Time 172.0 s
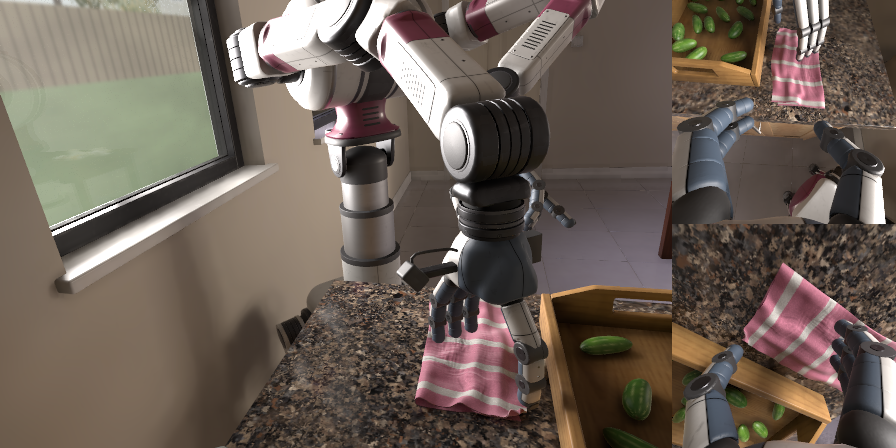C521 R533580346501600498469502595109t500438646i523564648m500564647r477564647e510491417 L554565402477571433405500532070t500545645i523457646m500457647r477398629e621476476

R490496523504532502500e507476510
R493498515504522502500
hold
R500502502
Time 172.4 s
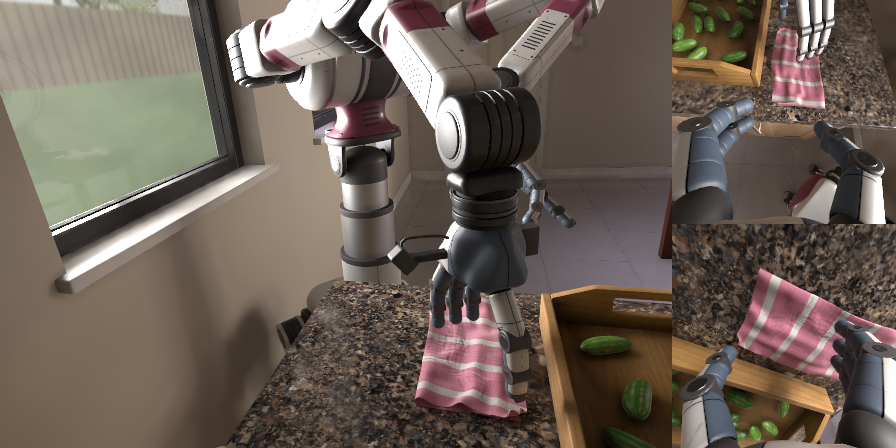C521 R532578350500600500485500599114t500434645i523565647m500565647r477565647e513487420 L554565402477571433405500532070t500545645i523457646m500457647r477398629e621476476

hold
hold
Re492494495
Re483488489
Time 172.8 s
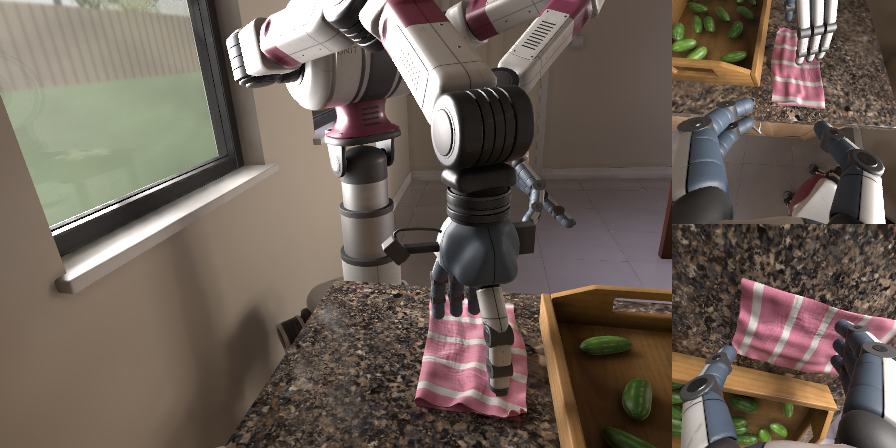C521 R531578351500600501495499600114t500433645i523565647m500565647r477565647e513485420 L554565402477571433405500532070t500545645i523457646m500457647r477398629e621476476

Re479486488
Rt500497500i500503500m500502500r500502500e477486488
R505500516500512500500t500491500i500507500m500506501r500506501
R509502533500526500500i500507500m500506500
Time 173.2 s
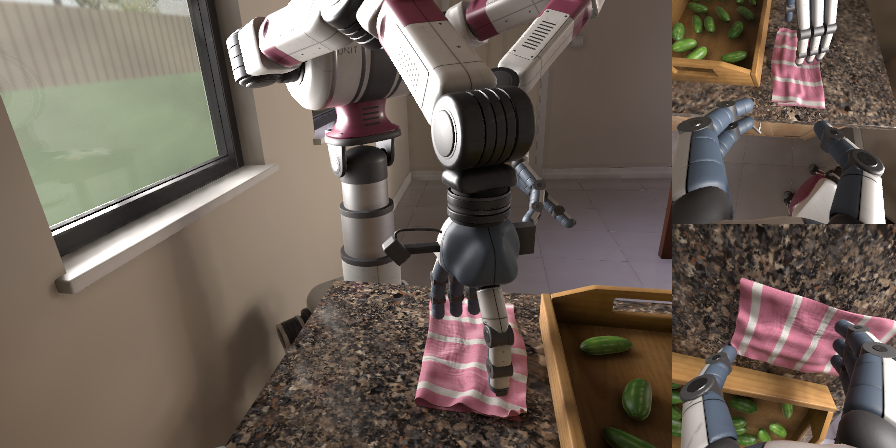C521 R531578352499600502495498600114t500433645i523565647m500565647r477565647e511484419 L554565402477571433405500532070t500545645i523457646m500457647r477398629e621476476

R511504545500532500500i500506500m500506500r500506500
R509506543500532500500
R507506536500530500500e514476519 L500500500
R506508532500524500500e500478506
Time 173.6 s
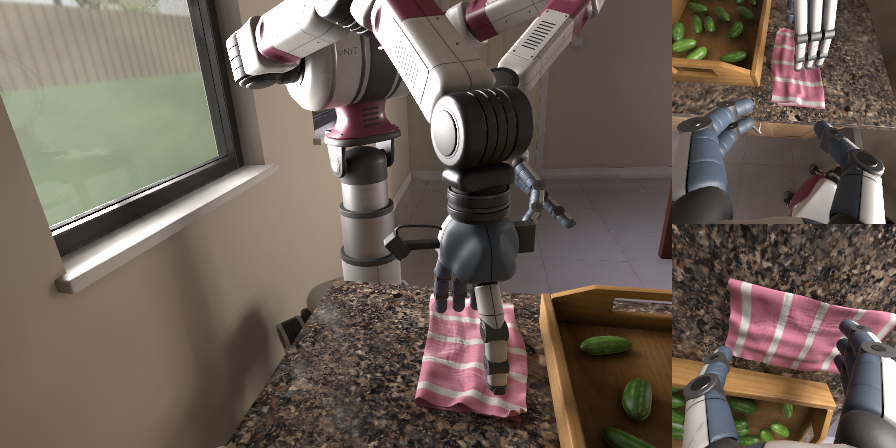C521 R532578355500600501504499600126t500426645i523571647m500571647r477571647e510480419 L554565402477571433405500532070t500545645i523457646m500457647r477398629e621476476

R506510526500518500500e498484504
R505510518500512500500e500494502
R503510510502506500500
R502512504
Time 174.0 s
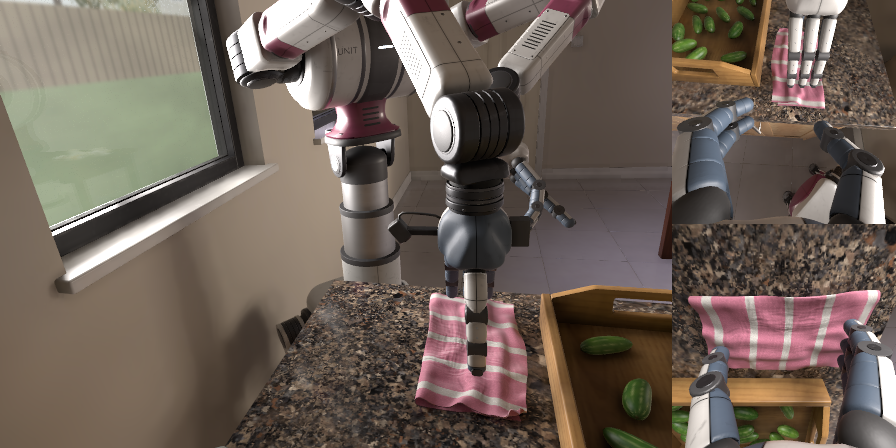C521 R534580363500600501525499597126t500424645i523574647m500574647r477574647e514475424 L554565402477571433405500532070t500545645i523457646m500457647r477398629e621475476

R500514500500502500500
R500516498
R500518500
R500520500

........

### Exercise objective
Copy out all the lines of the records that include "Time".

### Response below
Time 172.0 s
Time 172.4 s
Time 172.8 s
Time 173.2 s
Time 173.6 s
Time 174.0 s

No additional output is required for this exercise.